Objectives:
Compare two alternative approaches to parameter estimation using the first-order conditional estimation with interaction (FOCE-I) method in mixed-effect non-linear regression for efficiency and robustness.
Methods:
Typically, in the FOCE-I, finite difference (FD) is used to approximate the gradient. FD is a numerical approximation to the gradient, accomplished by calculating the objective function value at multiple points. Almquist [1] first described using sensitivity equations (SE) to calculate the gradient in FOCE-I and reported improved speed in NONMEM. An alternative to SE is automatic differentiation using dual numbers (AD). This method is widely used in training neural networks. We have implemented AD for parameter optimization (ADPO). We present a comparison of the effect of these two exact methods of calculating the gradient in FOCE-I. The NONMEM FAST option vs NONMEM without FAST was used to evaluate the effect of SE and NLME with ADPO vs NLME without ADPO was used to evaluate the effect of ADPO.

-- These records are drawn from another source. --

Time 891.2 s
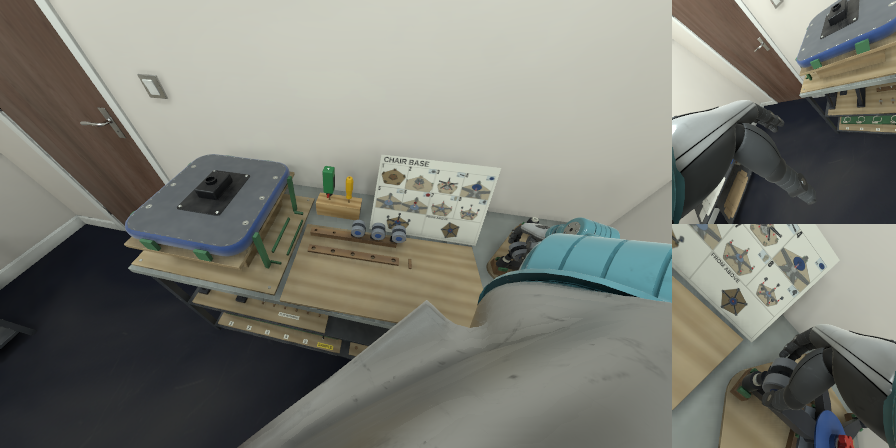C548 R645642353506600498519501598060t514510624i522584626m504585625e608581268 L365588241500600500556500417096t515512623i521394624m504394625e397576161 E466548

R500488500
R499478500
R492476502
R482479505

72 models were constructed using pyDarwin. The models included 1,2 and 3 compartments, with Michaelis-Menten elimination, and were specified by ordinary differential equations (ODE). Other model options were an estimated exponent on Km in the Michaelis-Menten expression, the central volume independent of or an allometric function of weight, and various OMEGA structures, up to 4 diagonal elements and various non-diagonal structures. All models included first-order absorption. The data set included 50 subjects with 8 samples each. The DVERK ODE solver was used for all evaluations. The data set construction and parameter values were designed such that the models ranged from well-identified to poorly-identified, as an attempt to represent the real world model selection process.
The primary metrics of algorithm performance are execution time for estimation and the covariance step. Secondary endpoints include the fraction that had successful convergence and the fraction with successful covariance step.
Results:
Figure 1 shows execution time of FD vs SE in NONMEM vs the number of THETAs. Only models that completed in < 6 hours without unrecoverable numerical problems were included.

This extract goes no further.